Chapter 6 concludes the volume with a survey of social media. With cell
phones, e-mail, and sites such as Facebook, more people are more connected to
one another today than at any time in human history. What does this process mean
for the nature of the self in the digital age? After charting the geographies of
mobile phones and Facebook, the chapter concludes that a new, deeply relational
self is gradually displacing the traditional Western model of the subject, i.e., the
autonomous Cartesian individual devoid of social roots and origins. The chapter
concludes with a plethora of examples about how social media been harnessed to
further progressive political movements.
Throughout the volume, emphasis is placed on regional and national variations
in internet access and usage, government censorship, commerce, and e-govern-
ment. There are no doubt large and important variations within countries as well,
although we know much less about them. The point of this regional emphasis is to
demonstrate that place still matters, that the internet hardly floats in some neth-
erworld independent of real world politics, culture, and economics, and that any
realistic understanding of cyberspace must take into consideration its geographic
variations. These vignettes are not intended to be comprehensive: rather, they
should be seen as indicators that all the world's enormous social diversity is
recapitulated in the digital realm, with widely varying incentives, opportunities,
constraints, and impacts of internet usage.
References
Cairncross, F. (1997). The death of distance: How the communications revolution will change our
lives. Boston: Harvard Business School Press.
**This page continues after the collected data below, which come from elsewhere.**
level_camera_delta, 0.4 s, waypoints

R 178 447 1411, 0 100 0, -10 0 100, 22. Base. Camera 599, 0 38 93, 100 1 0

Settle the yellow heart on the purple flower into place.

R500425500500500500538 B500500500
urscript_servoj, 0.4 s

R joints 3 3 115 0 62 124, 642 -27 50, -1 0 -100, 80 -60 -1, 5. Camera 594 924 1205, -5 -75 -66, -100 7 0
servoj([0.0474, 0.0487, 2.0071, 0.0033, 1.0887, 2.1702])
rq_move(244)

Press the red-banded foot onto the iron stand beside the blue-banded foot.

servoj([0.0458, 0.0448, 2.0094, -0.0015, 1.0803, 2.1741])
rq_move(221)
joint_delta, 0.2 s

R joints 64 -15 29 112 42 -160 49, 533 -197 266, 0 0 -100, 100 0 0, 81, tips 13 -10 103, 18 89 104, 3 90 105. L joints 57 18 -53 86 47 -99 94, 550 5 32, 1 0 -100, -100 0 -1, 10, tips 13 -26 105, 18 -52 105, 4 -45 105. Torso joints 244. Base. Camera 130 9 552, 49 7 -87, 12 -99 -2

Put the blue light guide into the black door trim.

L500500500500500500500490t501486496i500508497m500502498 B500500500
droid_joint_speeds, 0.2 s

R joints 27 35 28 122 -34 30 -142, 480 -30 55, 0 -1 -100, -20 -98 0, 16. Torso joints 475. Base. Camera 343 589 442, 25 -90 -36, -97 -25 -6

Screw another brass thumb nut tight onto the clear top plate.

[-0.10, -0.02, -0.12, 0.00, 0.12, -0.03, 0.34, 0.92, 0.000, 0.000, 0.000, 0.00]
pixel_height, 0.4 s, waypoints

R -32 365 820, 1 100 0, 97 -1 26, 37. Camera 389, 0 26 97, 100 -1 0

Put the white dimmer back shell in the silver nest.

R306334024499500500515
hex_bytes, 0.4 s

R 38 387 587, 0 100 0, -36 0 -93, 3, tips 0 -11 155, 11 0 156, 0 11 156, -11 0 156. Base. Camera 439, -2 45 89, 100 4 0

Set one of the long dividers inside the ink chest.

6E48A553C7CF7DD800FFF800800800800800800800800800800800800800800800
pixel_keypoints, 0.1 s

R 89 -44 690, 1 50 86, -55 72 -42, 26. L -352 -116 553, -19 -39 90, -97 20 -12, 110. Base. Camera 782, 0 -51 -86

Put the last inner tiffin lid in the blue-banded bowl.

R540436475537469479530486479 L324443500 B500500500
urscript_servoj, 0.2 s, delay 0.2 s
Castells, M. (1996). The information age, volume I: The rise of the network society. Oxford:
Blackwell.
Castells, M. (1997). The information age, volume II: The power of identity. Cambridge:
Blackwell.
Castells, M. (2001). The internet galaxy. Oxford: Oxford University Press.
Crampton, J. (2003). The political mapping of cyberspace. Edinburgh: Edinburgh University
Press.
Dodge, M., & Kitchin, R. (2000). Mapping cyberspace. London: Routledge.
Friedman, E. (2005). The reality of virtual reality: The internet and gender equality advocacy in
Latin America. Latin American Politics and Society, 47(3), 1-34.
Hafner, K., & Lyon, M. (1996). Where wizards stay up late: The origins of the internet. New
York: Simon and Schuster.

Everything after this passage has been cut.